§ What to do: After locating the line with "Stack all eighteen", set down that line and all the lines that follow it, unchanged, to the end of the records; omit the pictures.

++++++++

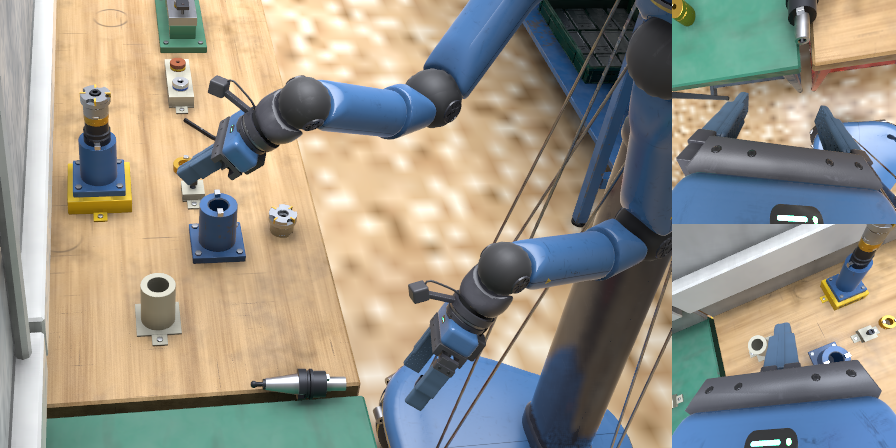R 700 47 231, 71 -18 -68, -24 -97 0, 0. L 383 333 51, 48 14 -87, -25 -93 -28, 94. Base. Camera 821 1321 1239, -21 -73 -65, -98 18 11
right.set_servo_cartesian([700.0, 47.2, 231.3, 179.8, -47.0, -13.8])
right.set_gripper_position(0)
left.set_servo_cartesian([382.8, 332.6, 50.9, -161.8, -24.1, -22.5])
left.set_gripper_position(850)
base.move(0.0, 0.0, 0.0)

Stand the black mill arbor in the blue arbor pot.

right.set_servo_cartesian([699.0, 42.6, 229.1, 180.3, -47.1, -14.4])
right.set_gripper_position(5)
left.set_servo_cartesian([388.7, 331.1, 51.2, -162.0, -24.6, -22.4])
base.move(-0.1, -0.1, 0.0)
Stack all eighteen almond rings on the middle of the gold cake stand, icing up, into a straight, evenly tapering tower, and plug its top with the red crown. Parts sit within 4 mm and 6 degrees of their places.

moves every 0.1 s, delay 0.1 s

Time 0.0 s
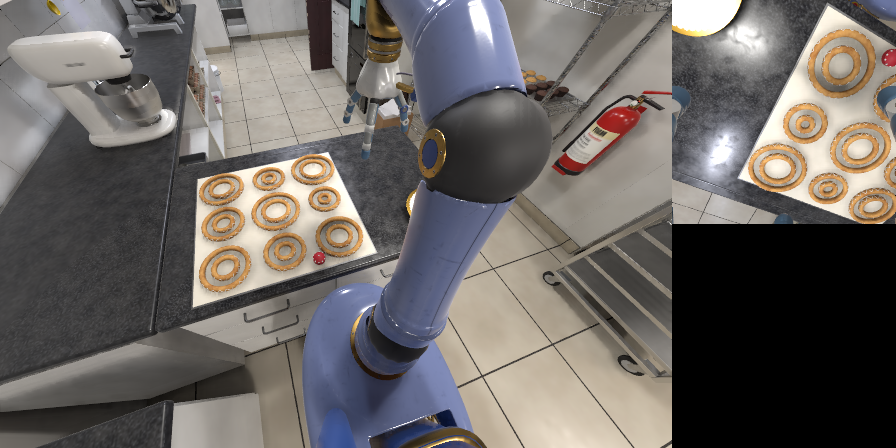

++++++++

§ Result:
Stack all eighteen almond rings on the middle of the gold cake stand, icing up, into a straight, evenly tapering tower, and plug its top with the red crown. Parts sit within 4 mm and 6 degrees of their places.

moves every 0.1 s, delay 0.1 s

Time 0.0 s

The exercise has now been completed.